Rudy mengungkapkan, persentase kontribusi pajak daerah mengindikasikan bahwa suatu pemerintah daerah dapat mewujudkan kemandirian fiskal dengan baik.
“Untuk itu, pemerintah terus mendorong pemerintah daerah menjadi mandiri dan tidak menyusu terus ke pemerintah pusat, yaitu dengan mendorong penyusunan aturan pajak dan retribusi daerahnya masing-masing,” ujarnya, dalam keterangan persnya, Sabtu (28/12/2024).
Menurutnya, Pemerintah Provinsi Kalimantan Barat telah menerbitkan Peraturan Daerah Nomor 1 Tahun 2024 tentang Pajak Daerah dan Retribusi Daerah.
Ia mengungkapkan, dari tujuh jenis pajak daerah yang dipungut, dua jenis pajak yang masih harus dioptimalkan pungutannya, yaitu Pajak Bahan Bakar Kendaraan Bermotor (PBBKB) dan Pajak Alat Berat.
Hal ini karena realisasi penerimaan PBBKB di Provinsi Kalimantan Barat terendah dibandingkan dengan Provinsi lain di Pulau Kalimantan.

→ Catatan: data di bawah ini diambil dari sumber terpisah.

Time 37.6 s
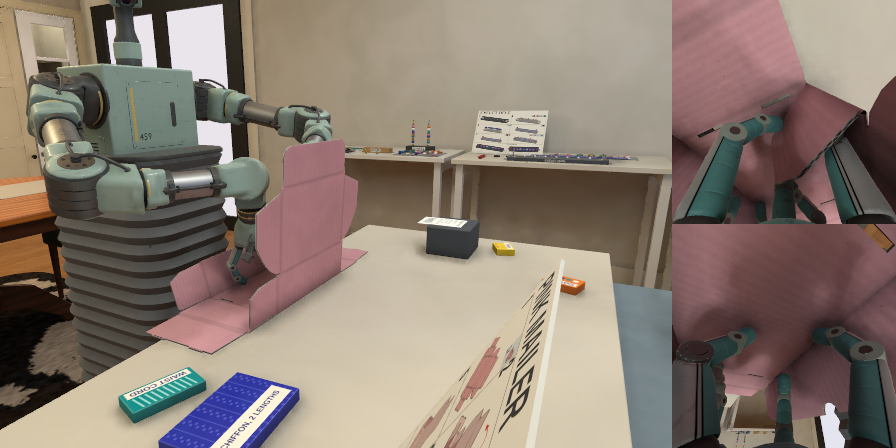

“Ini jadi cambukan keras untuk Pemerintah Provinsi Kalimantan Barat agar bisa mengimbangi provinsi lain,” tegas Rudy.
Selain itu, Pajak Alat Berat yang mulai diberlakukan pada tahun 2025 juga menjadi perhatian utama. Rudy menegaskan bahwa pajak ini akan menjadi instrumen baru yang harus diimplementasikan dengan serius.
“Komitmen dan sinergi antara kepala daerah dan para pengusaha sangat diperlukan agar pajak ini dapat berjalan efektif dan memberikan kontribusi maksimal terhadap pendapatan daerah,” ujarnya.
Dengan langkah-langkah strategis ini, diharapkan Kalimantan Barat dapat meningkatkan kemandirian fiskalnya dan memperkuat perekonomian daerah melalui pengelolaan pajak yang lebih optimal.